FATBOY SLIM is looking forward to returning to play the 25th anniversary Pride event after announcing he will play for free.

The Hove-based DJ has been announced as the first headline act for this year’s Pride Brighton and Hove, to be held over the weekend of August 1 and 2.

The news is set to boost ticket sales, which are already selling at a record pace.

The DJ, also known as Norman Cook, will play the Wild Fruit Big Top tent during the Saturday event in Preston Park.

He returns for the first time since 2012.

Norm said he was only too happy to play again at the festival to show his love for the LGBT community in the city.

The DJ said he “cut his teeth” as a DJ playing in the gay clubs in Brighton when he first moved to his adopted home 33 years ago while his style of music originated from the black and gay underground music scene from the United States.

He said: “Pride is just one of the many things about Brighton I just love, it’s part of the history of Brighton and part of its present culture.

“It’s a great way to show political support for the LGBT community in Brighton and a great excuse to hang out with all my old friends.

“I’m quite happy to have all the trannies on stage with me, they are always all over me and I love it.

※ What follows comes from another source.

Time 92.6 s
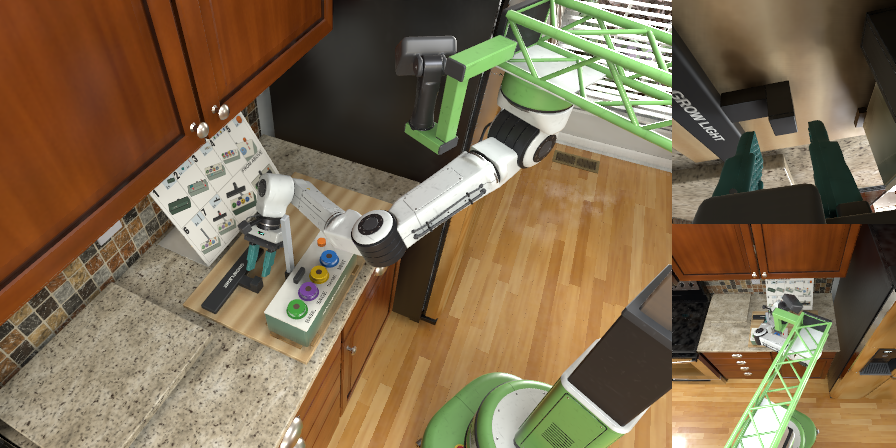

“I’ll camp it up a bit but I’m not going to start playing Kylie “We have our big shows like we have at the Amex with the big production which I enjoy but I also enjoy getting down and dirty in nightclubs or in a tent.”

It is three years since Norm answered a late-call to play Pride as it struggled to stay afloat.

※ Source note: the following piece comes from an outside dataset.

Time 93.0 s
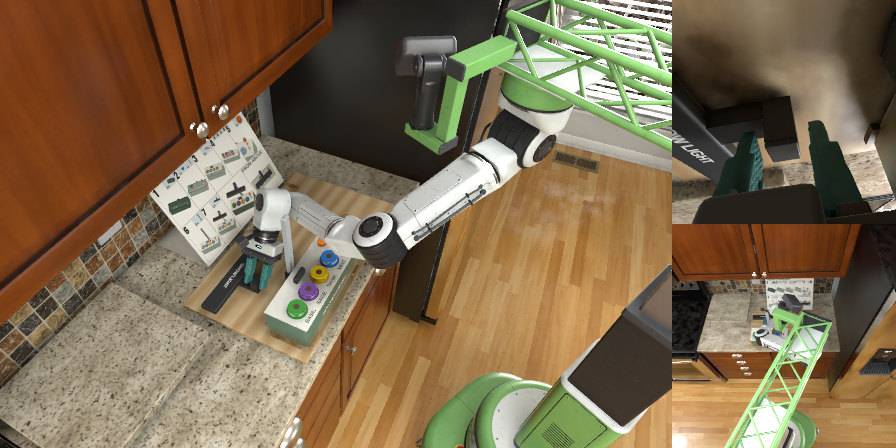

He said he had repeated requests over the years to play the popular event but was always booked up on one of his most in-demand weekends of the year.

This year, he was able to say yes to his “good friend” and Pride director Paul Kemp and has also agreed to waive his fee.

As well as playing in 2012, Norm joined the Pride party in Preston Park 20 years ago when he lived nearby.

He said: “You could hear it from the back garden, you could hear someone was having a good time in Preston Park.

“I remember in the late 90s and I was still up from the night before and went to Preston Park and the first tent we wandered into was the line dancing tent.

“It was quite surreal seeing that in the park where you usually walk your dog.”

Nowadays his involvement is a little more restrained, taking his daughter to see the parade every year. He said: “Last year, she was only four and she said let’s go and see the men in dresses.

“For the council and community it’s a big political gesture to say we accept the LGBT community within our community.”

‘I’m not playing second fiddle to Rudimental’

ANOTHER Fatboy gig at the Amex is on the cards – but only when the time is right.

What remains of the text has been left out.